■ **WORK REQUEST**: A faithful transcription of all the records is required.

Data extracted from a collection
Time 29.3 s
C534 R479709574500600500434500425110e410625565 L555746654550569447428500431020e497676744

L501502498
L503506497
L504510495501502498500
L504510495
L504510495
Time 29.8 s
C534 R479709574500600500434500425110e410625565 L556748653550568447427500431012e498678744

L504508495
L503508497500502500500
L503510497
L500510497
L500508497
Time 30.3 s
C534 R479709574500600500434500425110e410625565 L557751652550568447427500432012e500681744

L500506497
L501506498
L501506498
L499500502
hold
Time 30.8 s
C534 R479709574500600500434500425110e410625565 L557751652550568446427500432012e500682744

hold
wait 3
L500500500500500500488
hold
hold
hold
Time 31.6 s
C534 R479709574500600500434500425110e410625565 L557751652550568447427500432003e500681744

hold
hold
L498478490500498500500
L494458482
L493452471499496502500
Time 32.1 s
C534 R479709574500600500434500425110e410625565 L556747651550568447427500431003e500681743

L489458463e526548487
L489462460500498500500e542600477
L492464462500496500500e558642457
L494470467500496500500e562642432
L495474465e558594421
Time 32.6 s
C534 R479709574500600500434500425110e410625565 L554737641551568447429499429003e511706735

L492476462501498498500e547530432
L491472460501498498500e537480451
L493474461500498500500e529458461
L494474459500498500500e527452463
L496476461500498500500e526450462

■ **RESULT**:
Time 29.3 s
C534 R479709574500600500434500425110e410625565 L555746654550569447428500431020e497676744

L501502498
L503506497
L504510495501502498500
L504510495
L504510495
Time 29.8 s
C534 R479709574500600500434500425110e410625565 L556748653550568447427500431012e498678744

L504508495
L503508497500502500500
L503510497
L500510497
L500508497
Time 30.3 s
C534 R479709574500600500434500425110e410625565 L557751652550568447427500432012e500681744

L500506497
L501506498
L501506498
L499500502
hold
Time 30.8 s
C534 R479709574500600500434500425110e410625565 L557751652550568446427500432012e500682744

hold
wait 3
L500500500500500500488
hold
hold
hold
Time 31.6 s
C534 R479709574500600500434500425110e410625565 L557751652550568447427500432003e500681744

hold
hold
L498478490500498500500
L494458482
L493452471499496502500
Time 32.1 s
C534 R479709574500600500434500425110e410625565 L556747651550568447427500431003e500681743

L489458463e526548487
L489462460500498500500e542600477
L492464462500496500500e558642457
L494470467500496500500e562642432
L495474465e558594421
Time 32.6 s
C534 R479709574500600500434500425110e410625565 L554737641551568447429499429003e511706735

L492476462501498498500e547530432
L491472460501498498500e537480451
L493474461500498500500e529458461
L494474459500498500500e527452463
L496476461500498500500e526450462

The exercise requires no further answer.